Евгения снова внимательно посмотрела на нее, а потом сказала:
– А знаешь что, пошли-ка в дом! Во-первых, становится прохладно. А во-вторых, думаю, мы неплохо проведем время в кальянной.
– А ты, значит, куришь кальян? – спросила Яна, с готовностью поднимаясь со своего места.
– Очень редко, – Евгения перебросила конец пледа через плечо и тоже поднялась, – ведь это хорошо делать в компании.
Глава 28. В кальянной.
Они молча вернулись в дом. По дороге Яна пыталась наложить то, что она только что услышала, на изученную ею за несколько последних месяцев личность босса, но пока не могла это сделать: картинки упорно не хотели совмещаться в ее сознании, как это иногда бывает у людей с астигматизмом. Пока ей казалось, что Евгения рассказывает о совершенно другом человеке, возможно, и близком ей, но абсолютно незнакомом Яне. И еще эта фраза о первом удачном проекте родителей… Бесспорно, Евгения любила свою сестру, ее лицо даже светлело, когда она о ней говорила, но все же каково это – чувствовать себя всегда на втором или даже на третьем – после работы и сестры – месте в сердце родителей? Оказаться настолько всеми брошенной и впасть в такое отчаяние, чтобы начать прогуливать школу и заводить опасные знакомства, чтобы только привлечь к себе их внимание?
Яна почувствовала, что злится на родителей Евгении, которых она даже не знала.

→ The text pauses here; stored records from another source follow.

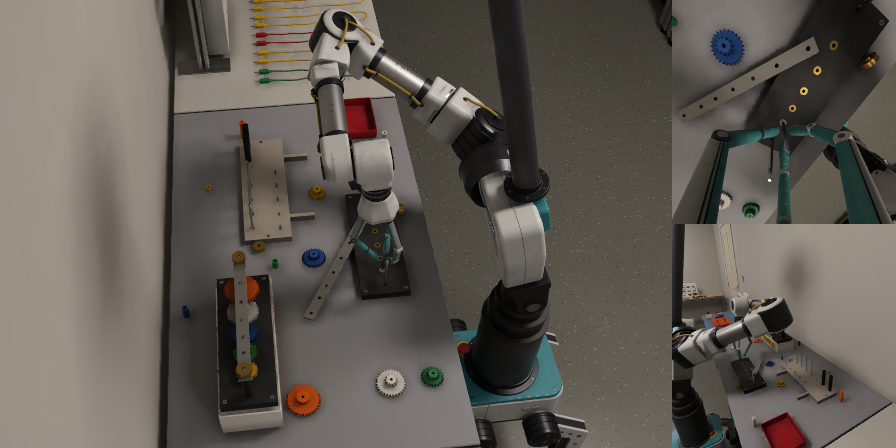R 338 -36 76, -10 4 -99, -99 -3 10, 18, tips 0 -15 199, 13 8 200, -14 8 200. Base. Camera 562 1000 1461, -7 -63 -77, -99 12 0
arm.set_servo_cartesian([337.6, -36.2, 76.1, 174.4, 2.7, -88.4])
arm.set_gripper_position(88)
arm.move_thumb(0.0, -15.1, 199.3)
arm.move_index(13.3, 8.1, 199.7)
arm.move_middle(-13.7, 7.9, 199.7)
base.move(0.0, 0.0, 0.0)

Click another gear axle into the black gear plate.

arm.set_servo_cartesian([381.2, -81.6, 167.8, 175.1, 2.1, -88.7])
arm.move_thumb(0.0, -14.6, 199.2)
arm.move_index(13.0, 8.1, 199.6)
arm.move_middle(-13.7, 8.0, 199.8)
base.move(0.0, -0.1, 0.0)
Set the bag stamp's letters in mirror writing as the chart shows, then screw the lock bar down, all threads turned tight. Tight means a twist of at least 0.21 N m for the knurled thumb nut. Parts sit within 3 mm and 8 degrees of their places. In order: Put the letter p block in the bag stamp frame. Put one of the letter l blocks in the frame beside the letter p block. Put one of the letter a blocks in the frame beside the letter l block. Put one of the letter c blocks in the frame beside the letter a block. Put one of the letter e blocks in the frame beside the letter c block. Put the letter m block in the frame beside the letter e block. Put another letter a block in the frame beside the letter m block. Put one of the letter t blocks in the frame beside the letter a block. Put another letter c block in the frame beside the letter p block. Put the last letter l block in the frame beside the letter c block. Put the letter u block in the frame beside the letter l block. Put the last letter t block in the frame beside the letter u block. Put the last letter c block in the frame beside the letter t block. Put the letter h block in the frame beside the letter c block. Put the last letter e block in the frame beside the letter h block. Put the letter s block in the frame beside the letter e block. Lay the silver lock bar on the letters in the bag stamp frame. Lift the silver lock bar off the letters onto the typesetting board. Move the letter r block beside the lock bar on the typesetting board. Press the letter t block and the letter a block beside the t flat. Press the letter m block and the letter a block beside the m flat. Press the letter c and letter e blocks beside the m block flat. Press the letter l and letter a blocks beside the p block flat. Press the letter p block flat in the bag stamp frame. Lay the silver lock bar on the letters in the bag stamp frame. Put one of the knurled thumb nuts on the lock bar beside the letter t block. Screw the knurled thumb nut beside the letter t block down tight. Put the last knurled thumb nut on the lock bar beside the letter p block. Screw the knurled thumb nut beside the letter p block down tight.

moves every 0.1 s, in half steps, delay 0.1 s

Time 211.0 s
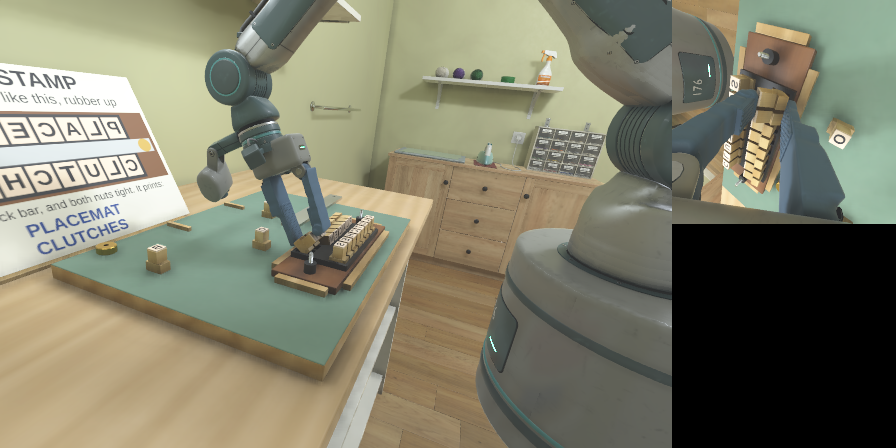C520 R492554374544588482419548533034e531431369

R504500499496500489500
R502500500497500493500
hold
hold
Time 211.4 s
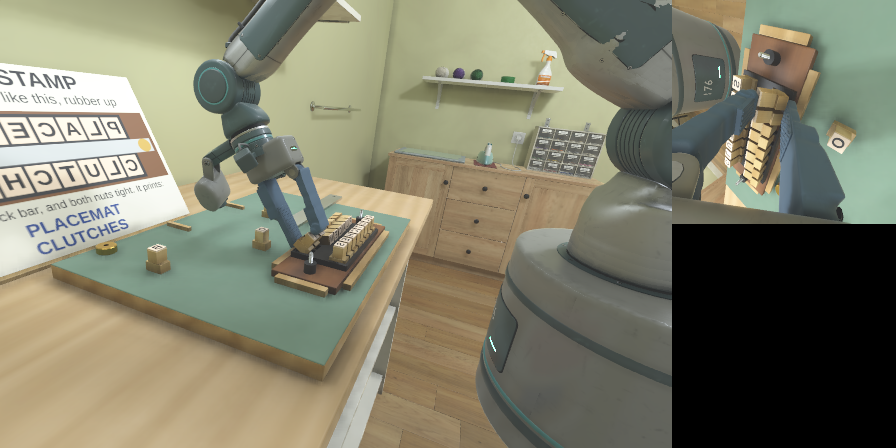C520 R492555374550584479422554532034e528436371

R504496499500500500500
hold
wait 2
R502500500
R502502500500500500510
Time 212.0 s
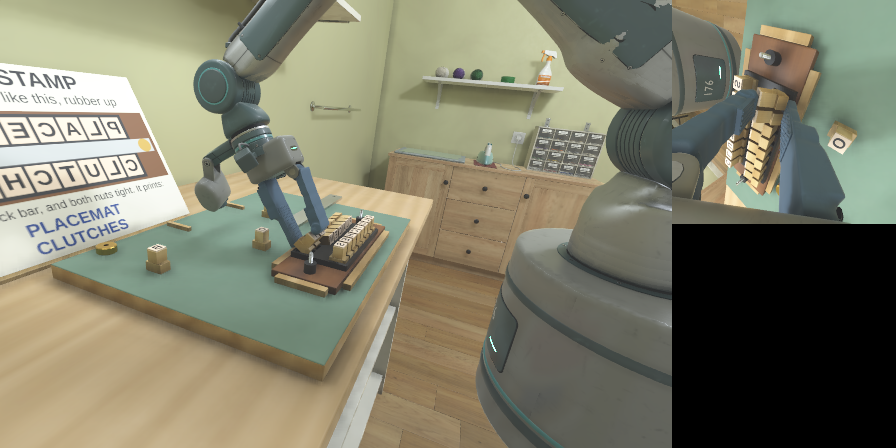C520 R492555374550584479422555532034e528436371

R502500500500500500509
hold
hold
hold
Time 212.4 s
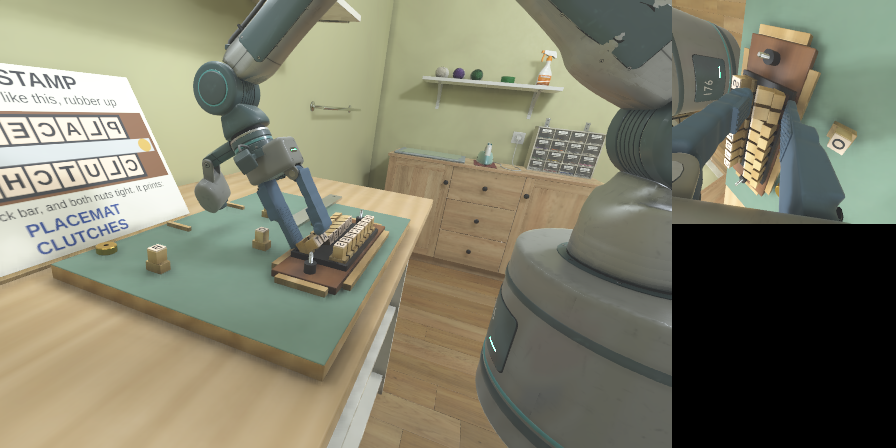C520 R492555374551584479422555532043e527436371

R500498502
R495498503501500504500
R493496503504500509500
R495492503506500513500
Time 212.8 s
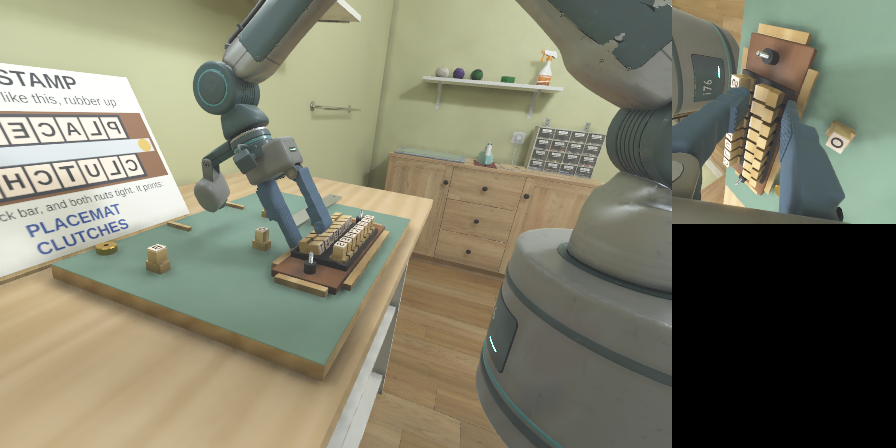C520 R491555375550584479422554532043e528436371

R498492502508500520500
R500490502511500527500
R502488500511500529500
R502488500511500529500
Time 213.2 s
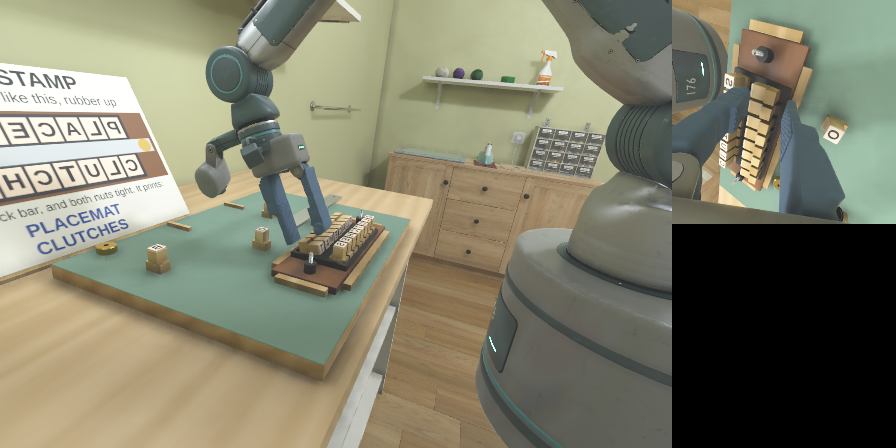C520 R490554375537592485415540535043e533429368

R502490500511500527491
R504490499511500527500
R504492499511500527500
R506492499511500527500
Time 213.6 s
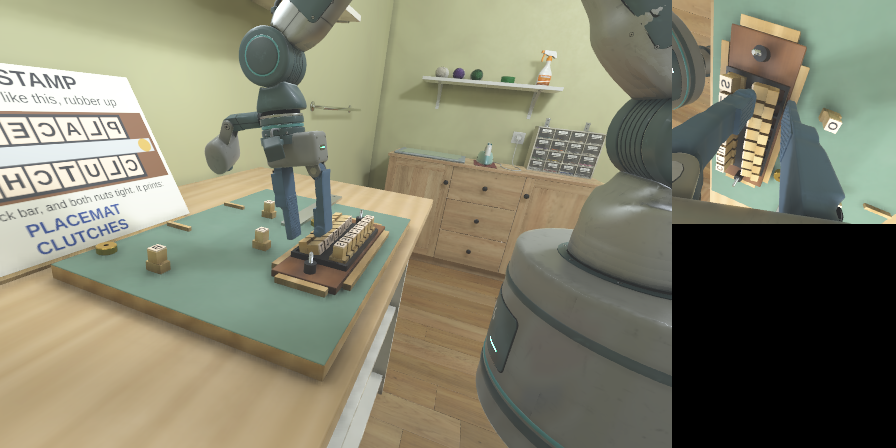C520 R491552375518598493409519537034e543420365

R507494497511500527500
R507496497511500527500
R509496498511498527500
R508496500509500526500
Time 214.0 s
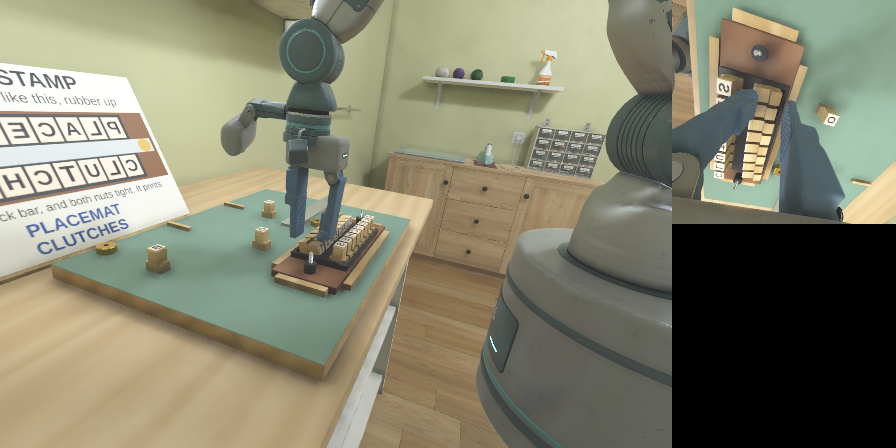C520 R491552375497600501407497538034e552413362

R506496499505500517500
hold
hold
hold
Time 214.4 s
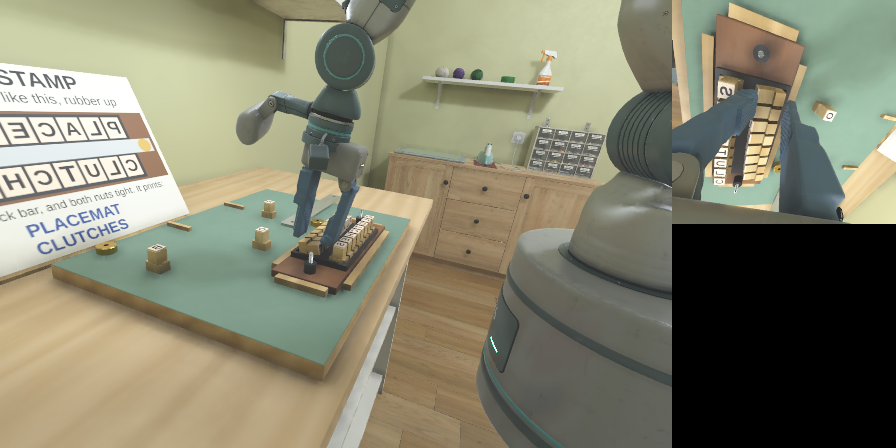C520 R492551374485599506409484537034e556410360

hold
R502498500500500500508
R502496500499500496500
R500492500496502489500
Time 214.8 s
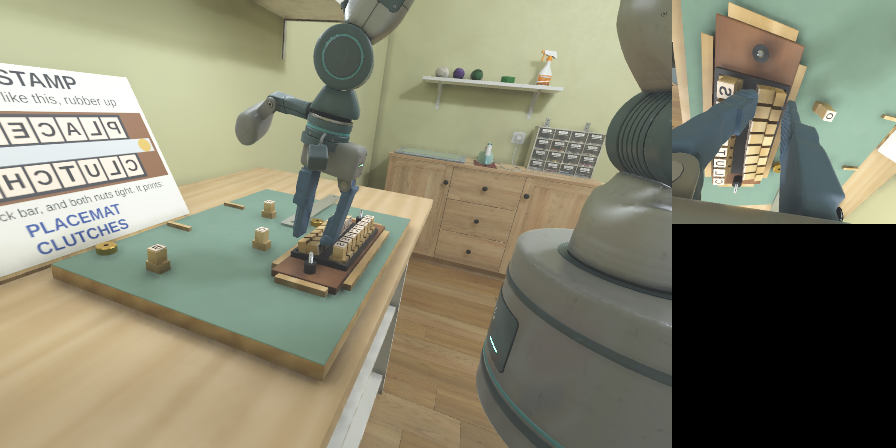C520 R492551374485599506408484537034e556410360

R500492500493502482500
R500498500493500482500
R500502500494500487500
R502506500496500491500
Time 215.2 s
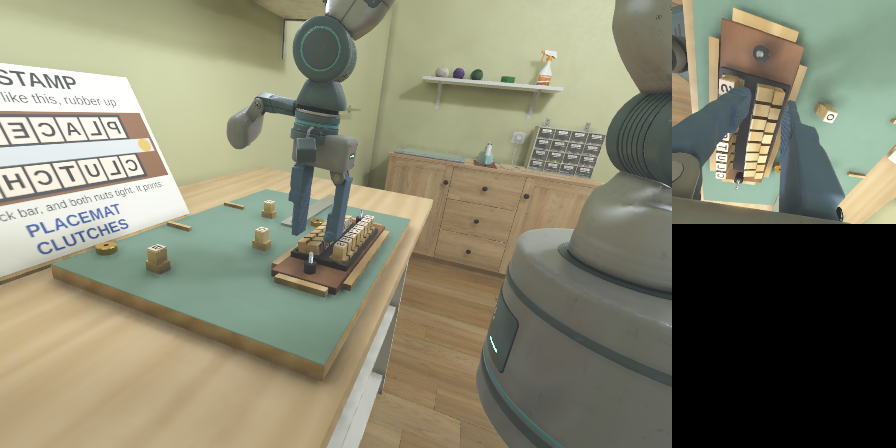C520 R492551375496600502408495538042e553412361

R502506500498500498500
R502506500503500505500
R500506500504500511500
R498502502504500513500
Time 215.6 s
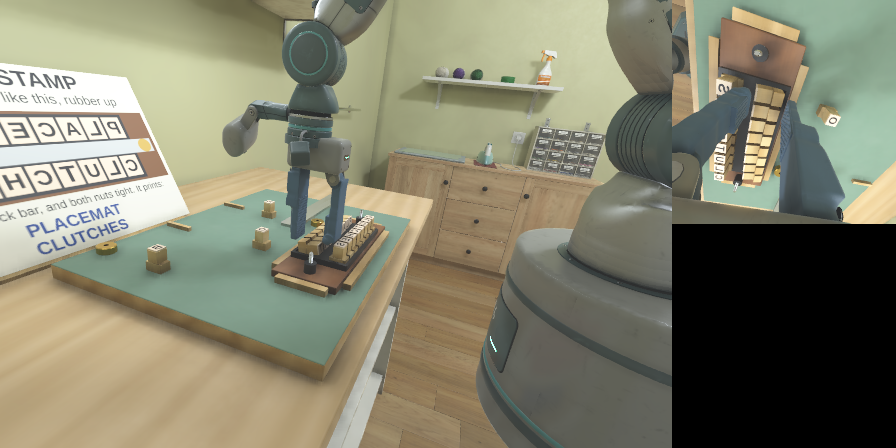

Трудно жить рядом с ангелом, не имея пары крыльев, ведь ты всегда проиграешь в сравнении, даже если лучше пробежишь стометровку или получишь в школе высокий балл. Да и на Светлану она уже за что-то сердилась: то ли потому, что из-за нее Евгении приходилось обрывать крылья стрекозам, то ли из-за того, что Яна почувствовала после рассказа, как важны для ее босса в человеке внутренняя доброта и тепло, и ощутила, как далека она от описанного идеала. «Ей нравится, как я работаю, и этого вполне достаточно… в том числе, как выяснилось, и для того, чтобы узнать подробности ее тяжелого детства», – девушка решила остановиться пока на этой мысли.
Кальянная оказалась на минус третьем этаже, как и библиотека. Это была средних размеров комната с низкими диванами и подушками, оформленная в голубых и синих тонах. В глубокой нише, расположенной в одной из стен, стояло несколько кальянов; Евгения выбрала средний по высоте и поставила его на невысокий столик у дивана. Светильники располагались снизу, что делало освещение приглушенным, а комнату – очень уютной.
– Я не смогу часто затягиваться, а ты? Это я к тому, что может, нам одного на двоих хватит? Иначе уголь может погаснуть.
– Конечно, думаю, нам и одного будет за глаза. Как, впрочем, и одной насадки.
Яна удобно устроилась на одном из диванов, а босс откуда-то достала древесный уголь, табак, щипцы, быстро раскурила кальян и присела рядом.
– Здесь уютно, мне нравится, – сказала Яна, выпуская струйку сладковатого яблочного дыма.